In our recent work, We propose a strategy of mechanical training to achieve the aligned nanofibrillar architectures of skeletal muscles in synthetic hydrogels, resulting in the combinational muscle-like properties for the first time.

Abstract:
Skeletal muscles possess the combinational properties of high fatigue resistances (1000 J/m2), high strengths (1 MPa), low Young’s moduli (100 kPa), and high water contents (70 − 80 wt%), which have not been achieved in synthetic hydrogels. The muscle-like properties are highly desirable for hydrogels’ nascent applications in load-bearing artificial tissues and soft devices.

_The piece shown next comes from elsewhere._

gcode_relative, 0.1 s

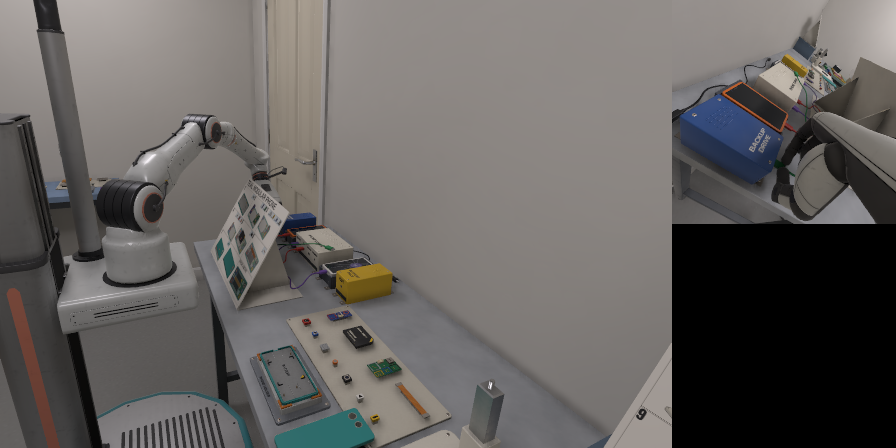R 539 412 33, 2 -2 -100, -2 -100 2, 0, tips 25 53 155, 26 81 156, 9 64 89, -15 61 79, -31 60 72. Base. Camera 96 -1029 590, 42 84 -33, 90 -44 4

In this paper, we propose a strategy of mechanical training to achieve the aligned nanofibrillar architectures of skeletal muscles in synthetic hydrogels, resulting in the combinational muscle-like properties for the first time. These properties are obtained through the training-induced alignment of nanofibrils, without additional chemical modifications or additives. In situ confocal microscopy of the hydrogels' fracturing processes reveals that the fatigue resistance results from the crack pinning by the aligned nanofibrils, which require much higher energy to fracture than the amorphous polymer chains. This strategy is particularly applicable for three-dimensionally printed microstructures of hydrogels, in which we can achieve isotropically fatigue-resistant, strong yet compliant properties.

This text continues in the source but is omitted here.